Espero que a OAB tenha suas contas fiscalizadas pelo TCU, o próprio supremo é fiscalizado pelo TCU, a presença de fiscalização não compromete a independência da instituição.
Por Vasco Vasconcelos, escritor e jurista
"PRIVILÉGIOS EXISTEM NA MONARQUIA E NÃO NA REPÚBLICA" . QUAL O MEDO DA OAB ABRIR SUA CAIXA PRETA? O art. 133 da Constituição foi um grande JABUTI plantado pelo então Deputado Constituinte Michel Temer um dos ex-Presidente da República de maior credibilidade deste país. Será este o argumento que os mercenários da OAB utilizaram junto ao Eg. STF, para não prestar contas ao TCU?

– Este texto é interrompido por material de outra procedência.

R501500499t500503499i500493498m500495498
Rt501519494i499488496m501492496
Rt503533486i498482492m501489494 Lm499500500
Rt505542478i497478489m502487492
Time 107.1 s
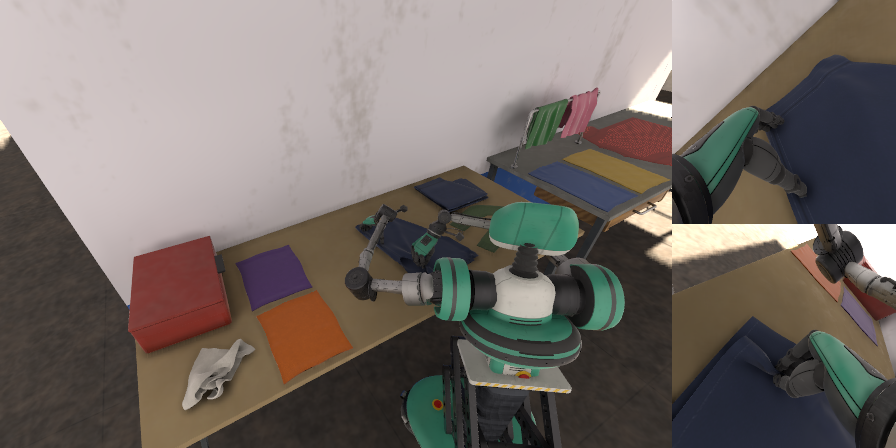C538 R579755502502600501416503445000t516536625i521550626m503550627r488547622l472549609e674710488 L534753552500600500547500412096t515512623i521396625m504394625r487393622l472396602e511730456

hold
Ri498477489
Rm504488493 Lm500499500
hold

Se Karl Marx fosse nosso contemporâneo, a sua célebre frase seria:” Sem sombra de dúvida, a vontade da OAB, consiste em encher os bolsos, o mais que possa. E o que temos a fazer não é divagar acerca da sua vontade, mas investigar o seu poder, os limites desse poder e o caráter desses limites. Com asco, tomei conhecimento da liminar suspendendo a eficácia do ACÓRDÃO Nº 2573/2018 que o Egrégio TCU, determinou OAB, prestar contas junto ao TCU. Tudo isso a exemplo dos demais Conselhos de Fiscalização da Profissão. Qual a razão do “jus isperniandi” (esperneio ) da OAB? Qual o medo da OAB prestar contas ao TCU? Como jurista, estou convencido que OAB a exemplo dos demais conselhos de fiscalização de profissões tem a obrigação sob o pálio da Constituição, prestar contas ao TCU, os quais também arrecadam anuidades e taxas de seus filiados. Tudo isso em sintonia ao parágrafo único do art. 70 da Constituição Federal, “ in-verbis” “Prestará contas qualquer pessoa física ou jurídica, pública ou privada, que utilize, arrecade, guarde, gerencie ou administre dinheiros, bens e valores públicos ou pelos quais a União responda, ou que, em nome desta, assuma obrigações de natureza pecuniária".
Qual o real destino do quase um bilhão de reais tosquiados dos bolsos e dos sacrifícios dos cativos da OAB? Respeitem Senhores o Princípio da Igualdade.
A partir do momento que considera o Michel Temer um sujeito da maior credibilidade, não dá para aproveitar nada do seu comentário...
Lamentável que esteja em discussão um assunto que somente causa espécie nos cidadãos contribuintes, uma vez que a prestação de contas ao TCU deveria ser feita EXPONTANEAMENTE!!! Afinal, o que tem a ver a fiscalização das contas e as possíveis celeumas com a categoria ??? Uma coisa é uma coisa, outra coisa é outra coisa.
Só recorre a esse argumento, pq não razão técnica e legal pra OAB deixar de prestar contas, a independência da instituição está em sua atividade finalística e não em como seu gestoras empregam os recursos oriundos de contribuição compulsória imposta aos causídicos, faça me o favor!